While earlier political regimes had been simply too weak or unimportant to challenge their bureaucratic peers’ pocket-filling sprees, the Bhutto government was the first really effective political government in this country’s tragic history. Yet, surprisingly, there have been very few instances of the finger of corruption being credibly pointed at any important member of the federal government or parliament of those days. This is despite the best (or worst) efforts of the Zia dictatorship to discover the blots in the Bhutto copybook.

However, this cannot be said for the successor regime, that of the General with the comedian’s moustache and hooded executioner’s eyes. This is when political corruption struck deep roots and grew to a monstrous size.
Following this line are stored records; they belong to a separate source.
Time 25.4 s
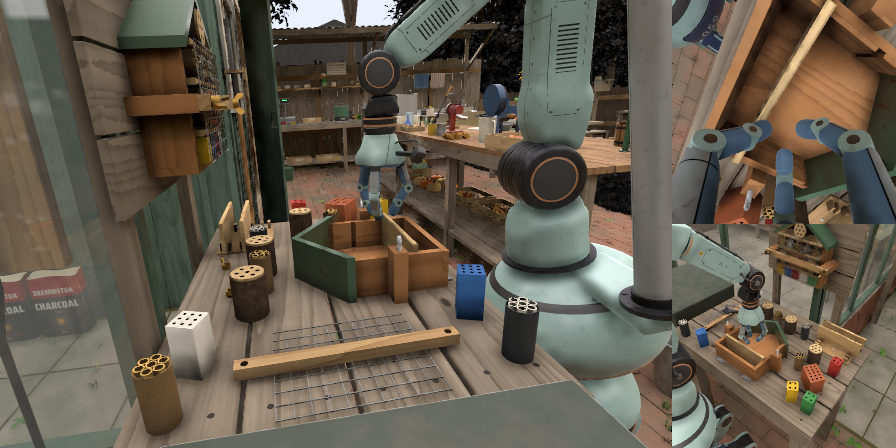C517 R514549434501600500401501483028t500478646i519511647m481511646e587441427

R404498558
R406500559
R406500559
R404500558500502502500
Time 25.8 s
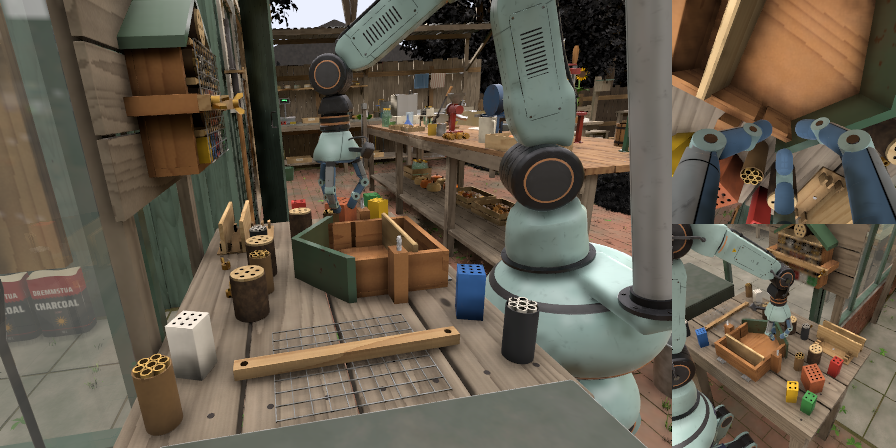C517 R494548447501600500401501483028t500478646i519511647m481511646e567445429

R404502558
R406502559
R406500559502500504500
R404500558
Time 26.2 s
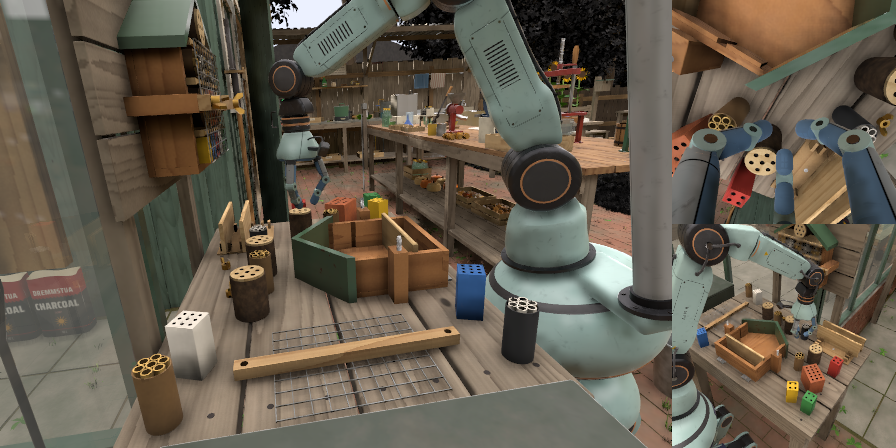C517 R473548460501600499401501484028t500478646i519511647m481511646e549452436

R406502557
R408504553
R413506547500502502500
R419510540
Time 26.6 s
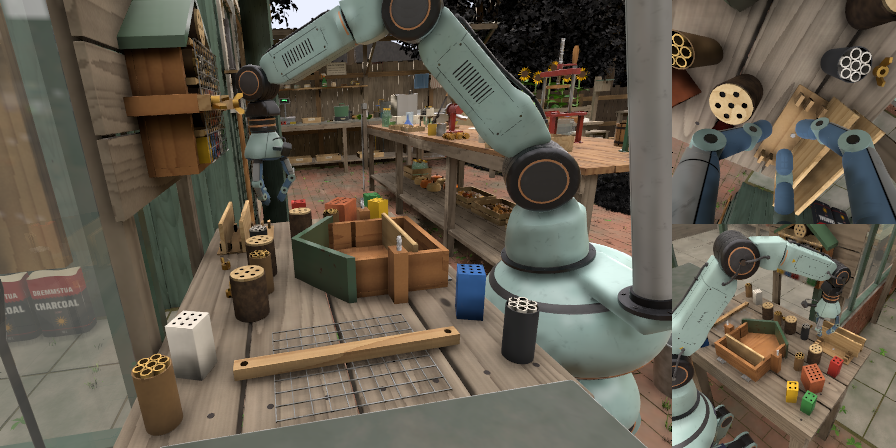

Look back at the history of those days and you may recall the regular ministerial changes that took place. It almost seemed as if Zia periodically permitted another and then another group to occupy office and enjoy the spoils thereof. And the spoils were plenty. On one side, American and Saudi aid was pouring in because of the war in Afghanistan and there were plenty of juicy commissions around for the sharing. On the other hand, were the enormous fortunes being made in the illegitimate weapons and drugs trades. One began to hear of numbered Swiss accounts and of generals and others who were reputed to be dollar billionaires.

After the Corruption Perceptions Index of Transparency International began to appear, the years 2004 to 2007, when Pervez Musharraf was in power, saw Pakistan lodged among the most corrupt 10 percent of the indexed countries. Since then, it has risen in the index and was near the top of the lower 30 percent of indexed countries in 2014.

This still suggests a sadly corrupt country. However, let us clearly understand that corruption, however reprehensible, is not the worst of political sins. Consider: nobody ever accused Hitler or Stalin of financial corruption. Need one say more?

The same Zia regime, which opened up the floodgates of political corruption in this country, also set in motion other even more deadly processes. Even today, twenty seven years after Zia was hurled in flames to the ground, the malignant processes he set in motion are still rotting the vitals of our state and society.

I thank my good friend Fakir Aijazuddin, who writes for another publication, for bringing to mind this quotation from Marcus Tullius Cicero, and trust he will not mind my using it again here:

“A nation can survive its fools, and even the ambitious. But it cannot survive treason from within. An enemy at the gates is less formidable, for he is known and carries his banner openly. But the traitor moves amongst those within the gate freely, his sly whispers rustling through all the alleys, heard in the very halls of government itself… He rots the soul of a nation… He infects the body politic so that it can no longer resist.”